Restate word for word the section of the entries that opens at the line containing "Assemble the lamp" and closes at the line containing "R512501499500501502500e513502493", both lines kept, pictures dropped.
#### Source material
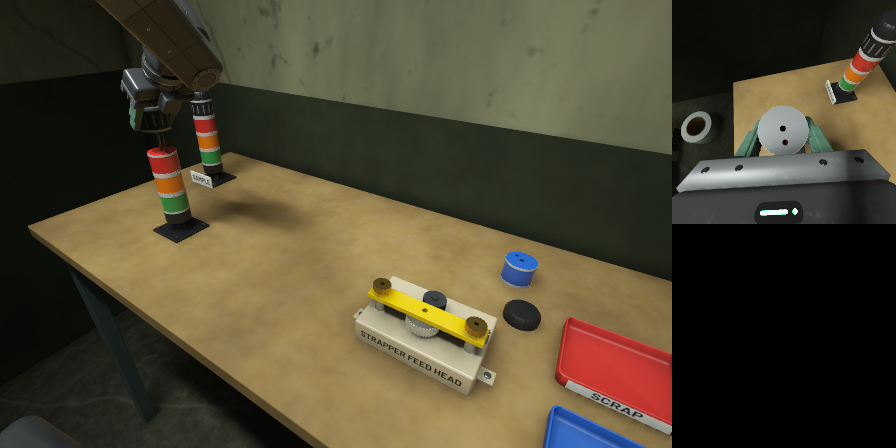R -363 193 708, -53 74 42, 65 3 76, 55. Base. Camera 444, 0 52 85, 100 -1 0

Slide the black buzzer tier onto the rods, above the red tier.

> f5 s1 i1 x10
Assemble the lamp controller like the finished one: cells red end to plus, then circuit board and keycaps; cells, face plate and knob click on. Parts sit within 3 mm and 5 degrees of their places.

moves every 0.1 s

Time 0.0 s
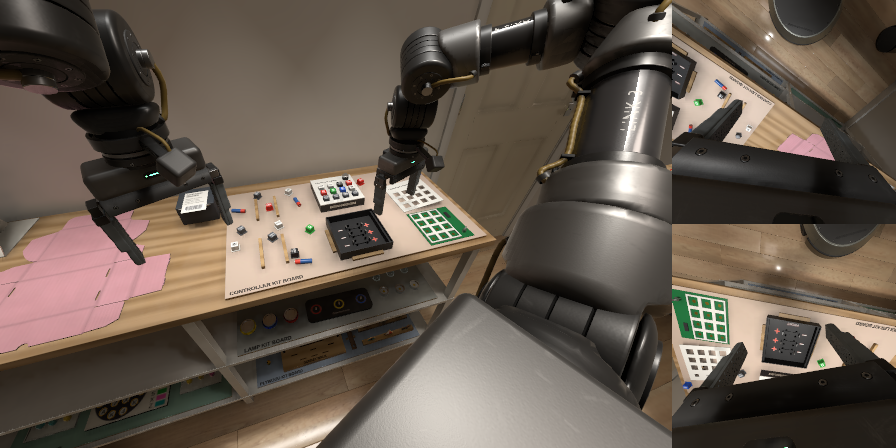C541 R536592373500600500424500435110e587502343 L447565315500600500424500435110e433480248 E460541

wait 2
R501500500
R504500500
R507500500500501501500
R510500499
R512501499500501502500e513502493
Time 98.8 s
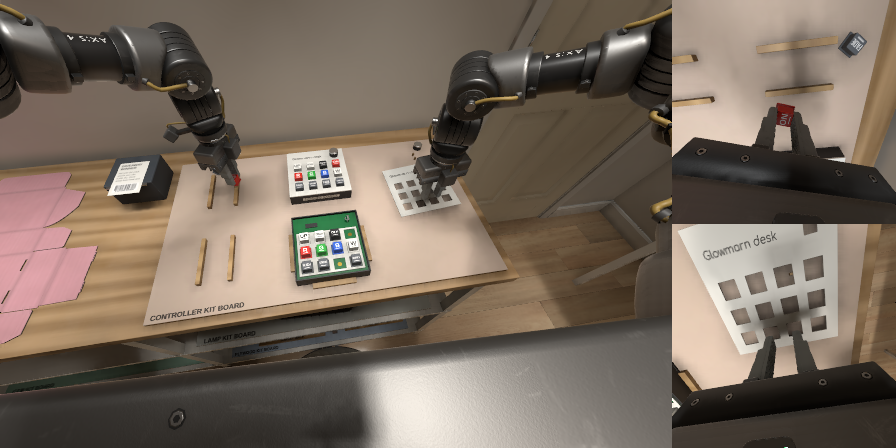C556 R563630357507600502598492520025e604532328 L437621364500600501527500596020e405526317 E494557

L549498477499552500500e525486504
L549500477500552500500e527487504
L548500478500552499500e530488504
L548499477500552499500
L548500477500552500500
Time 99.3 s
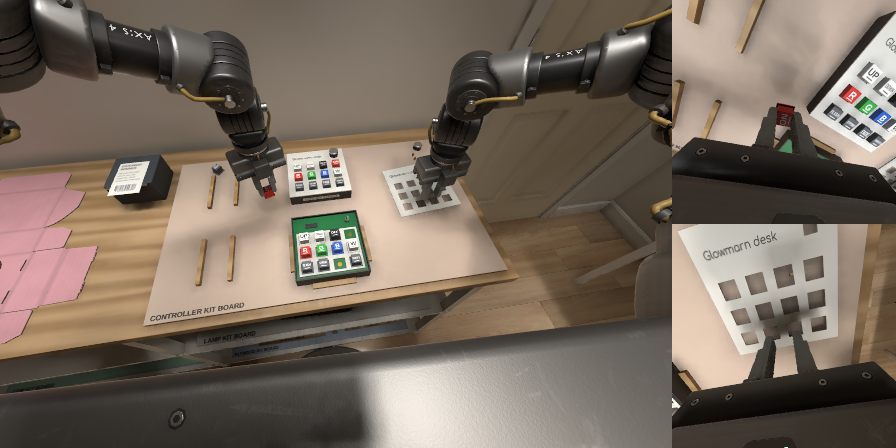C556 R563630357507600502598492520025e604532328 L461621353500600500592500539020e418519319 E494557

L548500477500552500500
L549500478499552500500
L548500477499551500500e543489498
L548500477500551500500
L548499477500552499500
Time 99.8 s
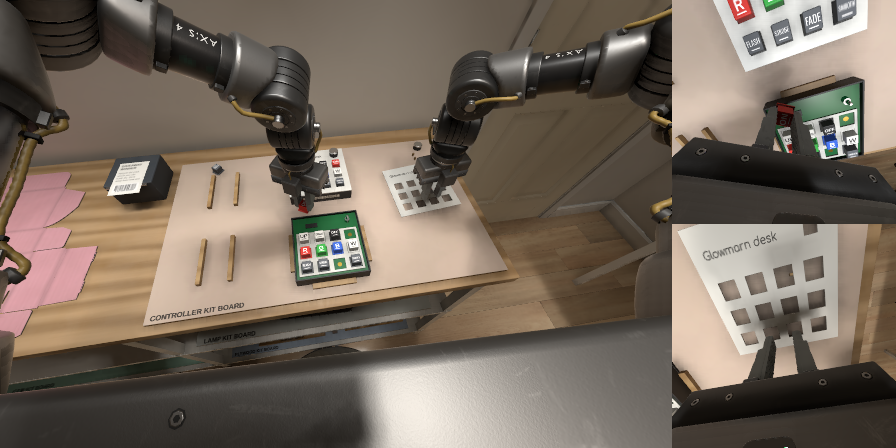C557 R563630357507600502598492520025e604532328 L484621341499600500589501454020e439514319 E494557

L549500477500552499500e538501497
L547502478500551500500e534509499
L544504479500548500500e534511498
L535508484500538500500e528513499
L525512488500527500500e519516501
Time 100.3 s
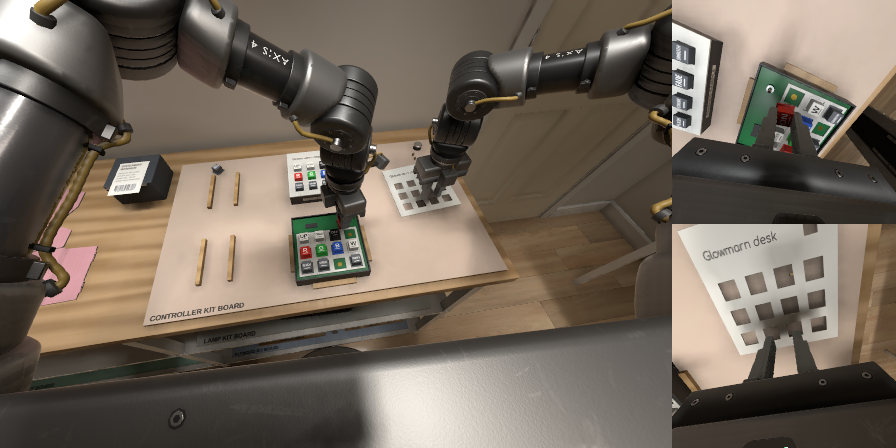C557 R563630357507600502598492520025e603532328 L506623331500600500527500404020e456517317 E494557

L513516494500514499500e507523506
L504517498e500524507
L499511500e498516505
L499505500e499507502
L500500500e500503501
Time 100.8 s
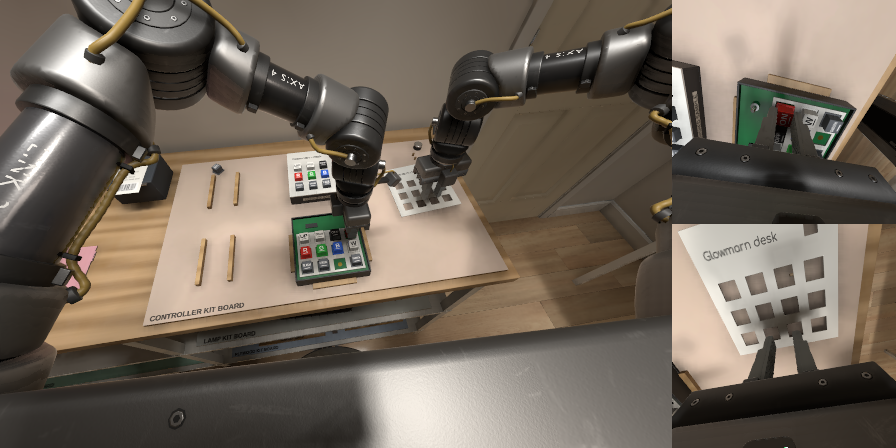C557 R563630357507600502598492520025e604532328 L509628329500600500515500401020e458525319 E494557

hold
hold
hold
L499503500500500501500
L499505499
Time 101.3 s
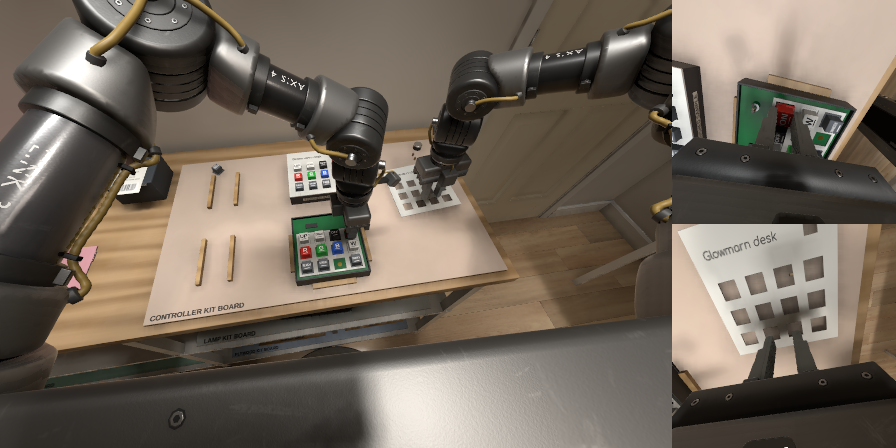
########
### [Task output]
Assemble the lamp controller like the finished one: cells red end to plus, then circuit board and keycaps; cells, face plate and knob click on. Parts sit within 3 mm and 5 degrees of their places.

moves every 0.1 s

Time 0.0 s
C541 R536592373500600500424500435110e587502343 L447565315500600500424500435110e433480248 E460541

wait 2
R501500500
R504500500
R507500500500501501500
R510500499
R512501499500501502500e513502493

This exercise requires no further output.